Оставаясь незамеченным, Кузя продолжал наблюдать за редкими сценами глухариного тока. Смотрел до тех пор, пока не замерз. Не в силах больше стоять на одном месте, осторожно, так же, как и пришел, убрался восвояси. Пока выходил на окраину токовища, еще много раз спугивал глухарей и капалух. Жалел, что нет с собой хотя бы захудалого ружья. Выбравшись на пригорок, недолго смотрел по сторонам, стараясь запомнить место. Теперь был уверен, что вернется сюда еще не раз.
Всматриваясь вперед, определил путь: ему стоило идти назад между гольцом и большой горой. Для этого надо было преодолеть два ложка, а затем подняться на седловину. Уверенный в себе, быстро зашагал вниз — так было ближе. Но чем дальше спускался, тем глубже становился лог, который неумолимо затягивал его дальше и дальше. Стараясь выправиться, Кузя пошел влево, как предполагал, хотел выбраться на пригорок. Не понимая, куда идет, стал метаться из стороны в сторону, хотел найти хоть какую-то плешину, чтобы с нее увидеть окружающую его тайгу, но все было бесполезно. Вокруг него стояла высокоствольная чаща из толстых кедров и пихт.
Бродил до тех пор, пока не устал. Сказывалась бессонная ночь и дальний переход. Так далеко он еще не ходил никогда. Прислонившись к стволу кедра, достал из кармана картофелину, быстро съел ее. Хотел вытащить еще одну, но, расслабившись, поленился, закрыл глаза и тут же и уснул.
Проснулся от непонятного шума. Слегка приоткрыл глаза, но тут же зажмурился от страха. Перед ним, на расстоянии вытянутой руки находилось какое-то непонятное чудовище. Подумал, что это ему снится, вновь приоткрыл веки. Нет! Это был не сон. С шумом втягивая ноздрями в себя воздух и так же выдыхая на него смрадом, рядом на четырех лапах стоял большой бурый медведь. Неторопливо обнюхав его с ног до головы, прикоснулся шершавым языком к руке. Кузя в потрясении! В голове уже не было мыслей, потому что знал, что тот его сейчас будет есть.
Но зверь не торопился. Осторожно попятившись назад, недолго смотрел на него спокойными коричневыми глазами. Потом повернулся на месте, встряхнул лохматой шубой, сделал несколько шагов в сторону. Сзади — три шерстяных клубка, маленькие, как трехмесячные щенки, медвежата. Косо посматривая на Кузю, хотели подойти к нему, но мать не разрешила. Утробно хрюкнув, неторопливо побрела в гору, уводя за собой потомство. Перед тем, как скрыться за деревьями, остановилась, оглянулась, качнула головой и подалась в чащу.

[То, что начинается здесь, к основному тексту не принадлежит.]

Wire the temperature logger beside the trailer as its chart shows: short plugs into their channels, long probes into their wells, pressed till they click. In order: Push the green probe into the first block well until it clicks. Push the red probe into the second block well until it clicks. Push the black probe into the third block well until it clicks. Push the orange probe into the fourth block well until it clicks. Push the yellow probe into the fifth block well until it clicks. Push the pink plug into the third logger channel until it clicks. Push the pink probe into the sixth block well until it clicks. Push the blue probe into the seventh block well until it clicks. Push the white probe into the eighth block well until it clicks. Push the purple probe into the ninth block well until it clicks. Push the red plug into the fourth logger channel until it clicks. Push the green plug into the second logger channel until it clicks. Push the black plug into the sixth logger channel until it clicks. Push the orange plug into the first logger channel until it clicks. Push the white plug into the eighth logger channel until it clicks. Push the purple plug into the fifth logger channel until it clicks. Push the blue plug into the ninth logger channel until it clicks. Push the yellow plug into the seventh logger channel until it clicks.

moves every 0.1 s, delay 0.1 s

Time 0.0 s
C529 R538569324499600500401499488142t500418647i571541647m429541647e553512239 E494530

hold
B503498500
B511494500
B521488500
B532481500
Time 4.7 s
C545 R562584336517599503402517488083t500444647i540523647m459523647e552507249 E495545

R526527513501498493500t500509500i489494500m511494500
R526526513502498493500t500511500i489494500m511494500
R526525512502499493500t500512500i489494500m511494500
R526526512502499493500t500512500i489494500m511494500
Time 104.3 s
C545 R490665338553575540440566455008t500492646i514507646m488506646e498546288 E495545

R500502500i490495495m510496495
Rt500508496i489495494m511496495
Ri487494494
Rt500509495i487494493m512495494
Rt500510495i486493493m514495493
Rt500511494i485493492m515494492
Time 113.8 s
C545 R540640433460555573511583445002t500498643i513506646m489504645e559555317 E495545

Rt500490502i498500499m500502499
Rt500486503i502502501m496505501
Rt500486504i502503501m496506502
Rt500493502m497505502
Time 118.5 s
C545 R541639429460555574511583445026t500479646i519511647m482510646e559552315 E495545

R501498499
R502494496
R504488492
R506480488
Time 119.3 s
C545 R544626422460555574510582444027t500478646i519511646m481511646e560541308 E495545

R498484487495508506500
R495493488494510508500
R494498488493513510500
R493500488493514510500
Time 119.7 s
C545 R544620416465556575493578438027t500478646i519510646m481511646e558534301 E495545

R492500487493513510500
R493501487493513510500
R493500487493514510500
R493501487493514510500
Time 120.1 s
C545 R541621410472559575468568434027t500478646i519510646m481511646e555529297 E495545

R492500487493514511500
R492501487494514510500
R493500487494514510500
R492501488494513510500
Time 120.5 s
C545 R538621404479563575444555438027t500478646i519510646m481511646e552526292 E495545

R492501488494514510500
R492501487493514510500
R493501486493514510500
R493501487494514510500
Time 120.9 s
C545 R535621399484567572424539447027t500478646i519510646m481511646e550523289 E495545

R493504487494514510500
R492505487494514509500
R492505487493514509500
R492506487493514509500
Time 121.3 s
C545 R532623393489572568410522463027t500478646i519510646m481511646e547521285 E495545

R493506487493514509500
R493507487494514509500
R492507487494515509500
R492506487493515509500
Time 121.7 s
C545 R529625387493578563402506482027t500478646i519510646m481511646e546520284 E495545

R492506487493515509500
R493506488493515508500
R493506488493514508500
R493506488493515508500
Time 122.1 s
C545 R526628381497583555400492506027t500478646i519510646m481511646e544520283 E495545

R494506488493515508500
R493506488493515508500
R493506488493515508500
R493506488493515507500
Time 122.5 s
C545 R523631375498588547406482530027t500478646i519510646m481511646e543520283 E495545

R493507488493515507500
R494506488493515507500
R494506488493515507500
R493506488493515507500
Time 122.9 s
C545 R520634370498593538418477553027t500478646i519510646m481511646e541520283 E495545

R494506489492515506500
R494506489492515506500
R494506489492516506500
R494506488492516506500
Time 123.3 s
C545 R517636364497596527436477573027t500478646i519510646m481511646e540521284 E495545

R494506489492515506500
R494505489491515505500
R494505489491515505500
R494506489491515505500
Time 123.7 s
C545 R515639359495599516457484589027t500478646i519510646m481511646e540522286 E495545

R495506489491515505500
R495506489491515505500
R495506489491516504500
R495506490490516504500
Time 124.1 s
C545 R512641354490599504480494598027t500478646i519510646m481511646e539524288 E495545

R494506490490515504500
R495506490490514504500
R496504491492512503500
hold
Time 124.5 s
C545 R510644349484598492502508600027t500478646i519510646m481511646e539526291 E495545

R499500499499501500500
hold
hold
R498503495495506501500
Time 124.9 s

До него еще долго доносились тяжелые, уверенные, удаляющиеся шаги хозяйки тайги, которые вскоре растворились где-то под перевалом.
Не смея пошевелиться, Кузя долго сидел на месте. Произошедшее было похоже на возвращение с того света. Или это ему так казалось? В захватывающих байках, преподносимых взрослыми детям, медведь представлялся страшным, коварным и хитрым зверем, от которого неизвестно, что ожидать при встрече. Хозяином тайги пугали. Этим чувством был напитан и он. Двигаясь по ночной тайге, молил Бога, чтобы тот отвел его от косолапого, не представлял, что будет, если произойдет случайная встреча. А тут… случилось. И как? Если кому-то рассказать, что медведь лизнул ему руку, над ним будут всю жизнь смеяться сверстники. Но это было! Как теперь верить в рассказы о его злобном, беспощадном характере?
После того, как медведица ушла, страх Кузьки растворился, как круги в проточной воде. Ему вдруг стало необычайно весело и хорошо. Теперь он не боялся хозяина тайги, знал, что он его не тронет, если ему не причинить вреда.